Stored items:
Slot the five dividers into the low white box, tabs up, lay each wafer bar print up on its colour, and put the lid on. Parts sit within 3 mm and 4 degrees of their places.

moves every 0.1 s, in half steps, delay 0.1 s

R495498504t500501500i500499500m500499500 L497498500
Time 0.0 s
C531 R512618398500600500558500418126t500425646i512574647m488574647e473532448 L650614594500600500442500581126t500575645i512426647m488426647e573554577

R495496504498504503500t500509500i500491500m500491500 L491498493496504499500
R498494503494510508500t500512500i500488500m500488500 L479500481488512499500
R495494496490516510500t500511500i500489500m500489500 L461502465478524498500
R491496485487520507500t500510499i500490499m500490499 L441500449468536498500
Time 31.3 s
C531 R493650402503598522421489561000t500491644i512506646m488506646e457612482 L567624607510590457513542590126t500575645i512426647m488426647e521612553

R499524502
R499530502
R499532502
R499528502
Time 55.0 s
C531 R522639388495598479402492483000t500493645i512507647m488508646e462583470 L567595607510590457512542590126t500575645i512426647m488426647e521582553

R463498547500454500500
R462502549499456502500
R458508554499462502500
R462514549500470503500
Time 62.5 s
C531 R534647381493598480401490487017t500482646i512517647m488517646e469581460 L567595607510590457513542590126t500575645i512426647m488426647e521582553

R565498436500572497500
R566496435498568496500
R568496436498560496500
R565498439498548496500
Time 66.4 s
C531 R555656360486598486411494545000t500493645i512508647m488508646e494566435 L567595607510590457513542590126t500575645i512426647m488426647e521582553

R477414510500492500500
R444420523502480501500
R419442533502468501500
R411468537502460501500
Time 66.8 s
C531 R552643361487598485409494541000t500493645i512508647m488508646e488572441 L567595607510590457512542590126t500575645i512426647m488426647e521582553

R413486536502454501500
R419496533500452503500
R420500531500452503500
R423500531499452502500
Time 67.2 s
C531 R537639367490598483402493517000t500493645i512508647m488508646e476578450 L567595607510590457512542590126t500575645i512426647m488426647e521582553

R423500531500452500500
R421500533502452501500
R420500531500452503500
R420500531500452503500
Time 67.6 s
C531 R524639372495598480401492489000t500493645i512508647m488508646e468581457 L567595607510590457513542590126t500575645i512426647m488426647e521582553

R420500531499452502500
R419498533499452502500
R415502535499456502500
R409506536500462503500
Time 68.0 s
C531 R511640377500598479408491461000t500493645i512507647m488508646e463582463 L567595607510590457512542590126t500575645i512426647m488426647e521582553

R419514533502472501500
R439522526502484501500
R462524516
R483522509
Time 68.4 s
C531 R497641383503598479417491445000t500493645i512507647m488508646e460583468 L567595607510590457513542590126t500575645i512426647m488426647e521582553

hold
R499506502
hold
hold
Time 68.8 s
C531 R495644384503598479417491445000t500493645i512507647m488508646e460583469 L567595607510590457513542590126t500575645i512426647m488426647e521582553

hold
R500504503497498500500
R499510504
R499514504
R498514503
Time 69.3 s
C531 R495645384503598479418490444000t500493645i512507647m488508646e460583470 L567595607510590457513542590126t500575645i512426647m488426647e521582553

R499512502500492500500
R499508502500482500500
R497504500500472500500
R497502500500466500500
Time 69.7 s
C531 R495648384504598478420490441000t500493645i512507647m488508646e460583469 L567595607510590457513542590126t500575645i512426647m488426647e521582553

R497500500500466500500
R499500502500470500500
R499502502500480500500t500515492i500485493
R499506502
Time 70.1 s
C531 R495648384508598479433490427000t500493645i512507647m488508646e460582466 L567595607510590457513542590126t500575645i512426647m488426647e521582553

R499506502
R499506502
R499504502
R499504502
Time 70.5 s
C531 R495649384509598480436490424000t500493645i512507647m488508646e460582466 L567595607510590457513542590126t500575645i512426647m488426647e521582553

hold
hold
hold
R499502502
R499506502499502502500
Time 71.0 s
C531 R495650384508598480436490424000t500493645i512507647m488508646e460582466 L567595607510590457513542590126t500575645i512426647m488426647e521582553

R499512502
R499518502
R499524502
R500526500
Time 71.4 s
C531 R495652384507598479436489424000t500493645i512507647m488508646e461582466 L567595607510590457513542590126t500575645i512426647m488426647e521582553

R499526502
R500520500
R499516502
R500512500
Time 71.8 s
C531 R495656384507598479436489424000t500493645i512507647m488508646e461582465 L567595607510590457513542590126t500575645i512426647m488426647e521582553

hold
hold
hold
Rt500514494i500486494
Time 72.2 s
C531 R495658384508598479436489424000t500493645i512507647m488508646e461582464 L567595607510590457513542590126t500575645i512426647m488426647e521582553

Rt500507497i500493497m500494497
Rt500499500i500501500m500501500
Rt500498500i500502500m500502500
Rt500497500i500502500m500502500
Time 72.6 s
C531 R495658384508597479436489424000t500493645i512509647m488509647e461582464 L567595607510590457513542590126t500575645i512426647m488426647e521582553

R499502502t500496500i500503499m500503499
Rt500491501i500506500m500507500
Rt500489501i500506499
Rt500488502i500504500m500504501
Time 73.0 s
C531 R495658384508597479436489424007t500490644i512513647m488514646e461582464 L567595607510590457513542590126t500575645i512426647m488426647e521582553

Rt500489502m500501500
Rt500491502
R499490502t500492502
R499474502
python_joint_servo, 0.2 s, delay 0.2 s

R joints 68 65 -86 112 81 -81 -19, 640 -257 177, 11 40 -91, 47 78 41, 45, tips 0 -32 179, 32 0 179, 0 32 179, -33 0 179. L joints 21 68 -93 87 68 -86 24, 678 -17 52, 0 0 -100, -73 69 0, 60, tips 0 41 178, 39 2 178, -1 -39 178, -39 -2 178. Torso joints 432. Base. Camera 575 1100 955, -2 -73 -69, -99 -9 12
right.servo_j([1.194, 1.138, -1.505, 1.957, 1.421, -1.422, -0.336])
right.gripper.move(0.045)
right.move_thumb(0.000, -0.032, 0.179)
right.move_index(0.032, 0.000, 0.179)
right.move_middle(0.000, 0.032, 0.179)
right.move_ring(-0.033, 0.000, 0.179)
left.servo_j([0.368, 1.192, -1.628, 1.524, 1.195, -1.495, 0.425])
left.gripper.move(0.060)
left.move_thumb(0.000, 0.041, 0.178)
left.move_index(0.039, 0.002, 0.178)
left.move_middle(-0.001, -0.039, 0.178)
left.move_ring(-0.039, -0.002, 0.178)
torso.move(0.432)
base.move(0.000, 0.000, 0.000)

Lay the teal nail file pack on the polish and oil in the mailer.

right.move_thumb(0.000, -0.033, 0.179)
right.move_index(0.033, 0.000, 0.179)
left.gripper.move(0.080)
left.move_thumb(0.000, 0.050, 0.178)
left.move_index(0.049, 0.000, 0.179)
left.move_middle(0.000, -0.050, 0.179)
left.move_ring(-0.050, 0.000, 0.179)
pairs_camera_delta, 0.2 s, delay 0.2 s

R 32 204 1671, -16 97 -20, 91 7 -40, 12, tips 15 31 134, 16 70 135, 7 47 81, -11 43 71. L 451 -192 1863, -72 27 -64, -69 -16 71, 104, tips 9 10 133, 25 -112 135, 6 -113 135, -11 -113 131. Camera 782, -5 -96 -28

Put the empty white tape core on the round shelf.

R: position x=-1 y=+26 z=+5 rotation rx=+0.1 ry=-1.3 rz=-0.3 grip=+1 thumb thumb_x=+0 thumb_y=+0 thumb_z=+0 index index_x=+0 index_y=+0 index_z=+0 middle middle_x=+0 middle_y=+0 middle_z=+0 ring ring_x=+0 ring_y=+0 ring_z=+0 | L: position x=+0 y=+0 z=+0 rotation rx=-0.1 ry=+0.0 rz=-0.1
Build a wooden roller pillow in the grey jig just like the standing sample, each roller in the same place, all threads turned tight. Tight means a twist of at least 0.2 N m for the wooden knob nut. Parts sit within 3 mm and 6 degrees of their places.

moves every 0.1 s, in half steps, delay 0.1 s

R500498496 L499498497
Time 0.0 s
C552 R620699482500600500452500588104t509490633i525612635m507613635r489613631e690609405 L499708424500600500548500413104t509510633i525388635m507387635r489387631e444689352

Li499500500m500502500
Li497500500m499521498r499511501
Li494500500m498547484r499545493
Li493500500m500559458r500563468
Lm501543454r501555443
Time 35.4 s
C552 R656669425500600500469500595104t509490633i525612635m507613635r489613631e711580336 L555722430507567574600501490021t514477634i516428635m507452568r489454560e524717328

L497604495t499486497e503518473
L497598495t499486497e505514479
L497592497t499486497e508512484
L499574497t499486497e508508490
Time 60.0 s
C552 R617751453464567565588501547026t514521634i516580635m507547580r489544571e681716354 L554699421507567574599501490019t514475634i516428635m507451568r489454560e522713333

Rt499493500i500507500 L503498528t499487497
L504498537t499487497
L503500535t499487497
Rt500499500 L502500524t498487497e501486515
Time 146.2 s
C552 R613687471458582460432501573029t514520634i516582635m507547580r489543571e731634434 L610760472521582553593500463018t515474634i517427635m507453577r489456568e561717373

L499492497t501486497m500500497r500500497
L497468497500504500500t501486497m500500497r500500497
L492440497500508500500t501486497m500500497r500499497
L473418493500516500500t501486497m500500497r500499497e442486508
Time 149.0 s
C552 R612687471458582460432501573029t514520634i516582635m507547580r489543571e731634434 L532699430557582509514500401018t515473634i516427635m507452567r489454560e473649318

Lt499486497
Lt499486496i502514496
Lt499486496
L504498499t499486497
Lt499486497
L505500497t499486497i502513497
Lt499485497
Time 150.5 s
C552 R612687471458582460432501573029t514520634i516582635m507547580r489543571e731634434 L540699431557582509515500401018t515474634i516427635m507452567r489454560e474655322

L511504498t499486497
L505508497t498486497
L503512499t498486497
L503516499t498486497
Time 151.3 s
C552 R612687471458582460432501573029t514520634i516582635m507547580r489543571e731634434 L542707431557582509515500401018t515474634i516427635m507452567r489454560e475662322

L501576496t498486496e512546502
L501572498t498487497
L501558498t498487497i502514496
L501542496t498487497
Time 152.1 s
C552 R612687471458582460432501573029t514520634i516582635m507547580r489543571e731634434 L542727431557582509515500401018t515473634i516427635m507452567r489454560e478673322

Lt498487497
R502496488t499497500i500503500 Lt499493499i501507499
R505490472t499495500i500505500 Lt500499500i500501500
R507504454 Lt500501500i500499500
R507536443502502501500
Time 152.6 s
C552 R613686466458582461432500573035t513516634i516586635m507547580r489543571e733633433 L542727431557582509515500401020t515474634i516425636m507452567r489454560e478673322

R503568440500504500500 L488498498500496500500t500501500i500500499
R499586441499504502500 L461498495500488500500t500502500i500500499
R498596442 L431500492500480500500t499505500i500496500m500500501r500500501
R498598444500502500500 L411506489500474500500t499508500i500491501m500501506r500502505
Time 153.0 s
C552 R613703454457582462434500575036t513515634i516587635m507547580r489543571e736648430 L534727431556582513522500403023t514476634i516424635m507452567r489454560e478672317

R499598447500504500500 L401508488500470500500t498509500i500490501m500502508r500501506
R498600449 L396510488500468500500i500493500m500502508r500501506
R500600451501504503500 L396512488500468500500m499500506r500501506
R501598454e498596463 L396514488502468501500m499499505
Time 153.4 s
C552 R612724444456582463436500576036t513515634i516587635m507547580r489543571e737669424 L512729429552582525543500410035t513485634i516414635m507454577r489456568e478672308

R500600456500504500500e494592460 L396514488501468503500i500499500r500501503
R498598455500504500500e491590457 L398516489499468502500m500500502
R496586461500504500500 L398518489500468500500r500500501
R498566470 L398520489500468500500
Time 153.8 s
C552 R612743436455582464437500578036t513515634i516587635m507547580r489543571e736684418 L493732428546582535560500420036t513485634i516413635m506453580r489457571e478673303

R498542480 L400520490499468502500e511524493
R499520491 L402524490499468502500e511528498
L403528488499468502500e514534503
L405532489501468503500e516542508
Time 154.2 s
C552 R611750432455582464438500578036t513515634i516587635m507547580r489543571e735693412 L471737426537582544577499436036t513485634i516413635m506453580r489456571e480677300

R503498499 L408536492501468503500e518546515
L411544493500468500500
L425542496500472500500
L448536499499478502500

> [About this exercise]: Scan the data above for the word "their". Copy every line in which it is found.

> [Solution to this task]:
Slot the five dividers into the low white box, tabs up, lay each wafer bar print up on its colour, and put the lid on. Parts sit within 3 mm and 4 degrees of their places.
Build a wooden roller pillow in the grey jig just like the standing sample, each roller in the same place, all threads turned tight. Tight means a twist of at least 0.2 N m for the wooden knob nut. Parts sit within 3 mm and 6 degrees of their places.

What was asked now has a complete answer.